Ağır adımlarla odama giderek kendimi yatağa atmak için hazırlandım.Üstümdeki kıyafetlerden bir çırpıda kurtularak pijama takımımın altını giydim,üzerime beyaz bir atlet alarak üstümden geçirdim.Kahverengi uzun saçlarımı tepeden topuz yaptıktan sonra dişlerimi fırçalamak üzere banyoma doğru yol almaya başladım.

Tik tak.

Kapı tıklatma sesiyle dünyaya döndüm,doğru duyup duymadığımı anlamak için sessizce bekledim.

Tik tak.

Kapının çaldığından emin olarak,yavaşça kimin geldiğine bakmak için kapı deliğinden dışarıya baktığımda tanımadığım bir bayan ve bayı ellerinde bir çanta ile dışarıda beklerken buldum.Ne olduğunu anlamayarak kapıyı açmadan önce topuzumdan çıkmış bir saç telini kulağımın arkasına attım.

Kapıyı açtığımda bana doğru gülümseyerek bakan gözlere aynı gülümsemeyi takındım.

"Merhaba?Sizi tanıyor muyum?"

İçlerinden kadın olan,sıcak bir gülümseme ile cevap verirken üzerindeki montuna daha da sarıldı."Ben Bayan Hastings.Spencer'a bakmıştık?Onun oda arkadaşı mısın?"

"Evet."Karşımdaki insanların Spencer'ın ailesi olmasıyla kendime geldim,hemen yan taraftan üzerime bir ceket alarak askılı tişörtümü kapattım.

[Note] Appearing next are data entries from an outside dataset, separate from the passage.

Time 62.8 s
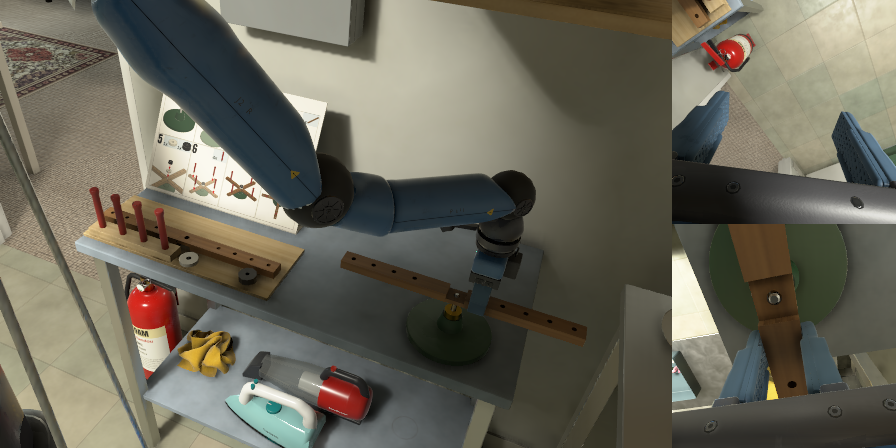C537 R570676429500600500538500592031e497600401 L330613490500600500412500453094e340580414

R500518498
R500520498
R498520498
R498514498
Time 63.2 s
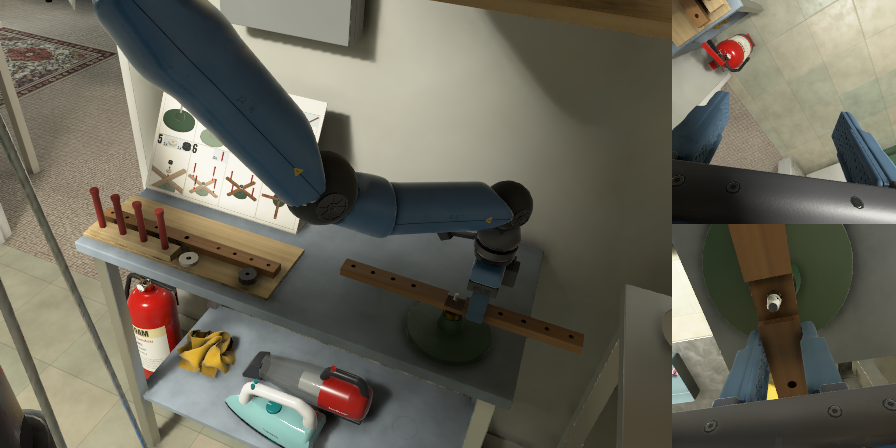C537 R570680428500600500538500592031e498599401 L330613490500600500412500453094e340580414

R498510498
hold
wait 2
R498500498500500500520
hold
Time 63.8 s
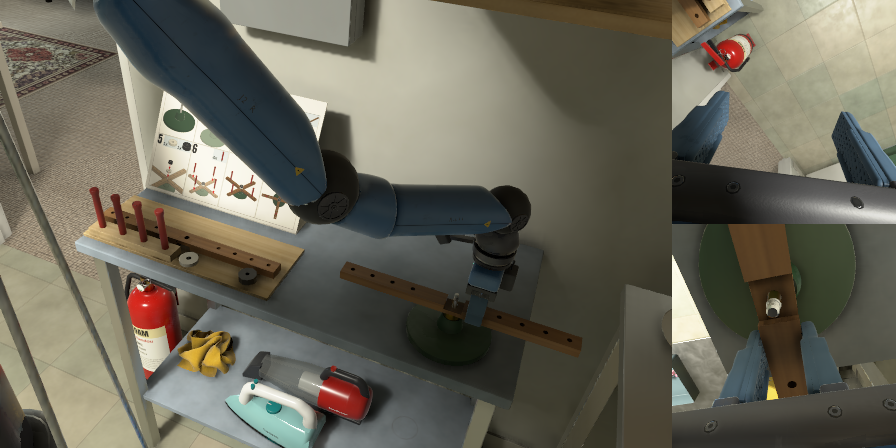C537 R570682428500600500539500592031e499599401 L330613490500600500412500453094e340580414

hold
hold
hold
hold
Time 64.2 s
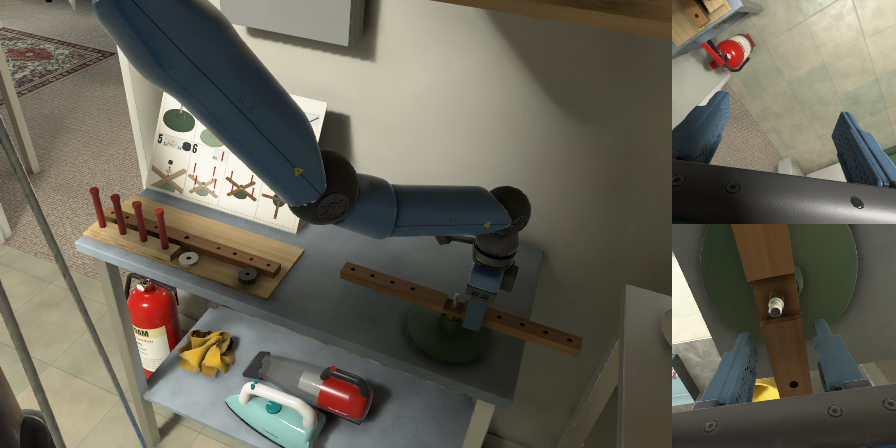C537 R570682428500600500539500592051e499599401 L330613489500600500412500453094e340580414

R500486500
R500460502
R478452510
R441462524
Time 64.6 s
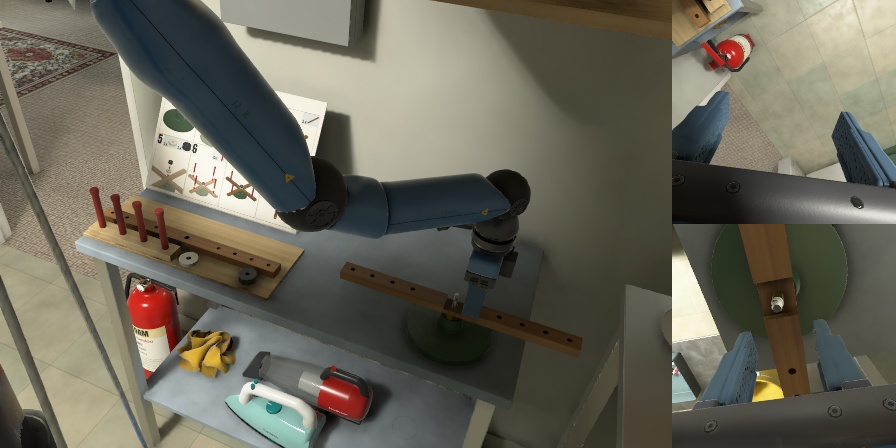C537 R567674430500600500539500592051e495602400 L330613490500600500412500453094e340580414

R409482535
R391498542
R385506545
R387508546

"İsmin....Daphne?Yanlış mıyım?"Diye gülümsedi.

"Evet efendim,Daphne."Diyerek gülümsedim.

"Spencer nerede?"dedi Bay Hastings.Soğuk tavırları yüzünü ele geçirmiş gibi gözüküyordu.

Ne diyeceğimi düşünürken hayatımdan bir yıl gitmiş gibi hissettim."O...dönem ödevi üzerinde çalışıyor."

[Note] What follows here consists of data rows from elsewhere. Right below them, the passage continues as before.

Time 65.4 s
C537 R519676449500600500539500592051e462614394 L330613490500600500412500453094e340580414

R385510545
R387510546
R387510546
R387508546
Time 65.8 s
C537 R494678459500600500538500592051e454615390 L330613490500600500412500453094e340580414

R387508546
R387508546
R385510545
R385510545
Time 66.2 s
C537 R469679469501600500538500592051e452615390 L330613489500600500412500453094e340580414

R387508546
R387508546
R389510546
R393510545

"Başka bir yerde mi?"Diye kaldırdı kaşlarını Bay Hastings.

"Okulda.Geç kalacağını haber verdi.Proje biraz uzamış."Diyerek bir kez daha yalan atarken,yüzümün yalanı ele vermemiş olmasını diledim.

"Yalnız mı peki?"Diye iç çekti Bayan Hastings.

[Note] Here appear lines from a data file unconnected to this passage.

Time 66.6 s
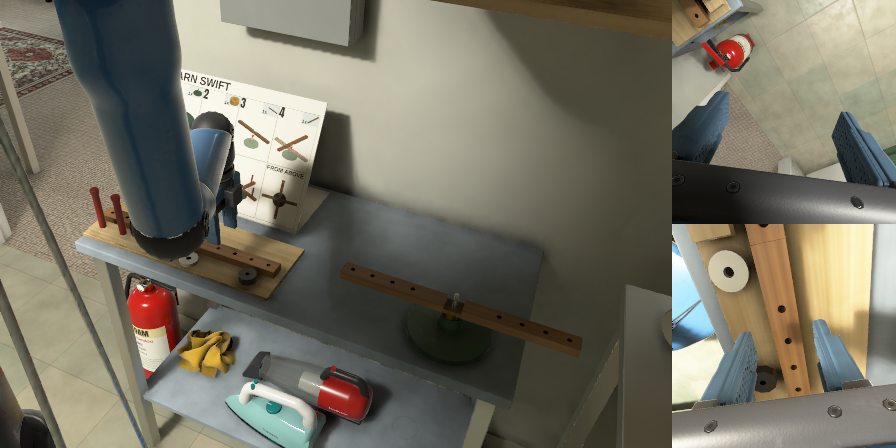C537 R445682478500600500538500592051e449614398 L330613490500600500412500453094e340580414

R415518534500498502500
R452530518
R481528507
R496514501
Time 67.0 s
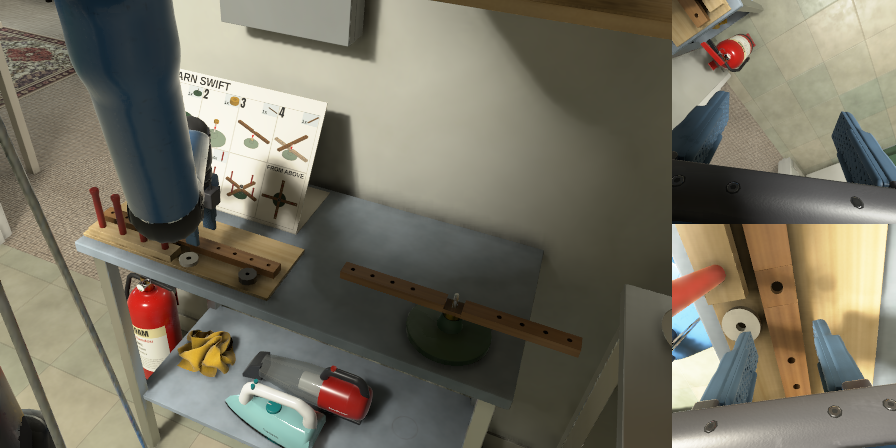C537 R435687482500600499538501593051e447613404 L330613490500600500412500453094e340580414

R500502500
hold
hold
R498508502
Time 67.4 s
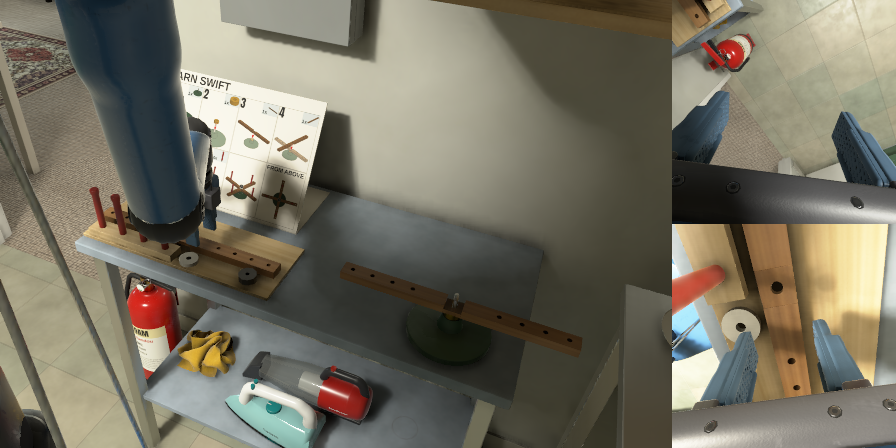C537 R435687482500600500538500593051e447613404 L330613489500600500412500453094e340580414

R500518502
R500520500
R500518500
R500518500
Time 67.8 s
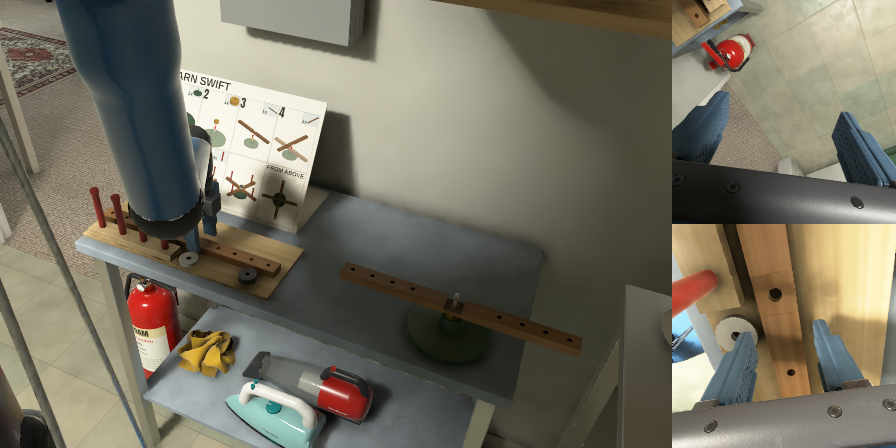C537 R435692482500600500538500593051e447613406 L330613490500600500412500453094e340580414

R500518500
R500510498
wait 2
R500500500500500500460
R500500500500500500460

"Hayır,"diye atıldım."O...gruptan birkaç kızla beraber.Diana,Sophie ve Adriana da onunlaydı.Aradıklarında seslerini duyabildim."

"Ah," Diye rahatladı annesi. "Onu içerde beklememizde bir sakınca var mı?"

"Tabi." diye gülümsedim. "Hemen içeri gelin."